Lorenzo completed his undergraduate and master’s degrees in Physics at the University of L’Aquila (Abruzzo, Italy) in 2010, before moving to the Cavendish Laboratory, University of Cambridge to start his PhD in soft condensed matter physics. After graduating in 2013, Lorenzo took up an Oppenheimer Early Career Research Fellowship, followed by a Leverhulme Early Career Research Fellowship in 2016 and a Royal Society University Research Fellowship in 2018. The following year, Lorenzo moved to the Department of Chemistry at Imperial College London where he was promoted to the post of Senior Lecturer, before returning to the University of Cambridge Department of Chemical Engineering and Biotechnology in 2022. Lorenzo’s research group, supported by the Royal Society, an ERC Starting Grant, and funding from UK research councils (EPSRC, BBSRC), applies the toolkit of nucleic acid nanotechnology to designing advanced biomimetic systems, biophysical models, and tackling challenges in biomedicine. They can be found on Twitter @DiMicheleLAB1
Read Lorenzo’s Emerging Investigator article http://xlink.rsc.org/?doi=10.1039/D2SM00863G
How do you feel about Soft Matter as a place to publish research on this topic?

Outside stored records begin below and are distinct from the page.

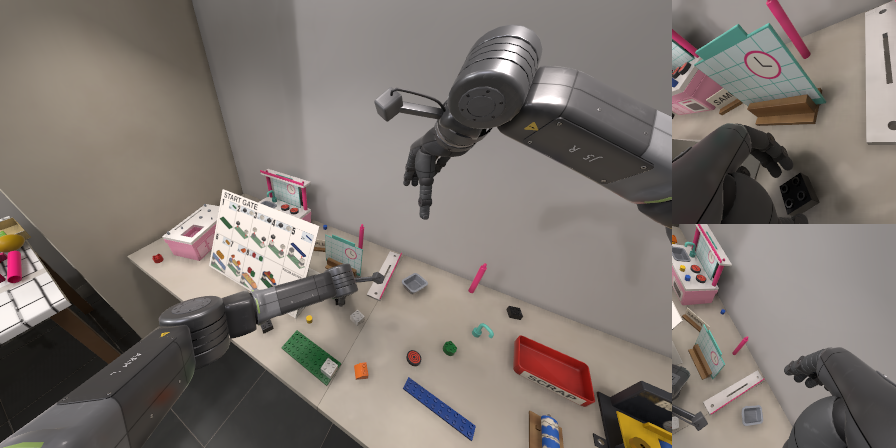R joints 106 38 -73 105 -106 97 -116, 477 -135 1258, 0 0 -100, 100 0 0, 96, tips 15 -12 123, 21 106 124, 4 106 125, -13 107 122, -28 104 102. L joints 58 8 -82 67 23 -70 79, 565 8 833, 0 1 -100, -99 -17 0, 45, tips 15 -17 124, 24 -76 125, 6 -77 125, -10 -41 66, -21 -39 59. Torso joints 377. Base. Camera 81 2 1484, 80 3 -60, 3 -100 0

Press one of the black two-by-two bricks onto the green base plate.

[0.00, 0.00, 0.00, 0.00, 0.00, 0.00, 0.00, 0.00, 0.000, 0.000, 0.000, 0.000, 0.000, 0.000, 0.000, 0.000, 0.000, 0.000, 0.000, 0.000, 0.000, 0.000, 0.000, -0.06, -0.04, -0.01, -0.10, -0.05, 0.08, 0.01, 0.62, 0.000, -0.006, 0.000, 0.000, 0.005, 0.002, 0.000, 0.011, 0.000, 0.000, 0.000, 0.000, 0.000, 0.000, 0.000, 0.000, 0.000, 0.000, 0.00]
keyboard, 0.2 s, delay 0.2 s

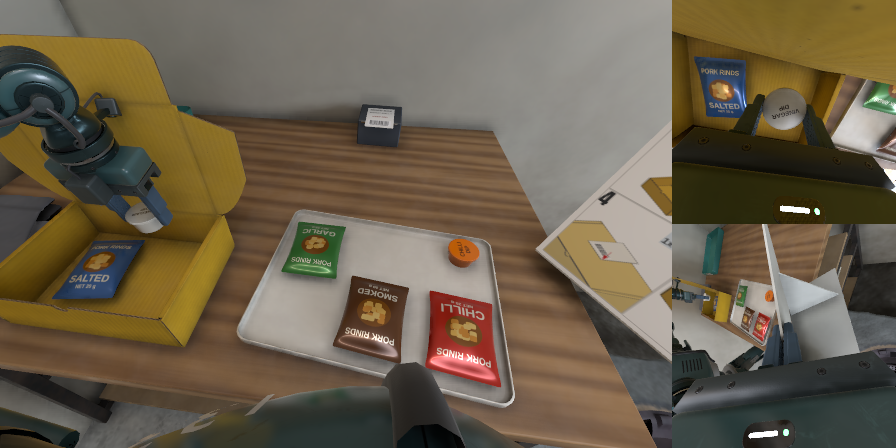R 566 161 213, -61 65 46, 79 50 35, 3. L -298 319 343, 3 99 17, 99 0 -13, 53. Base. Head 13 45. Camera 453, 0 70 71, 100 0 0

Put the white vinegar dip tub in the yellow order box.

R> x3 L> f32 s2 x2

Our research group uses DNA nanotechnology to build advanced biomimetic systems: from nanostructures that imitate membrane proteins to whole “synthetic cells” – micro robots designed to reproduce responses typically observed in biological cells. This research area, sometimes referred to as “bottom-up synthetic biology” is very multidisciplinary, rooted in concepts of biophysics, soft condensed matter, statistical mechanics, physical chemistry, nanotechnology and molecular biology. Our aim is to make our work accessible to scientists working across all these disciplines, and Soft Matter is among the very few journals that can reach out to such a diverse audience. Soft Matter is thus a great venue for our research!
What aspect of your work are you most excited about at the moment and what do you find most challenging about your research?
I am really excited about the open-ended nature of my group’s research area. Biological systems have evolved for billions of years to display an extremely rich array of functionalities and behaviours. We aim to re-create some of these responses, but there are so many to choose from, each posing different challenges and requiring different solutions. I find this very stimulating! Still, this freedom to explore is also challenging for me: some self-control is needed to avoid branching out in too many directions and losing focus!
In your opinion, what are the most important questions to be asked/answered in this field of research?
The most urgent question in the field, in my opinion, is around the issue of integration: how do we make components developed by different groups, to produce different responses, compatible with each other? We can now establish many (relatively) simple responses in synthetic cells, such as synthesis of molecules, directed motion, and control over the properties of synthetic membranes which we address in our contribution to the special issue. In biological cells, however, these responses occur in a highly coordinated fashion, which is critical for more complex behaviours such as decision making, adaptation and evolution. We are still largely unable to achieve this degree of integration in biomimetic systems, as different responses often rely on incompatible components. To tackle this challenge, the community should come together and make an effort towards enhancing cross-compatibility.
Can you share one piece of career-related advice or wisdom with other early career scientists?
Follow your passions and intuition when it comes to choosing a field of research – all other considerations are irrelevant if you do not find your own work inspiring.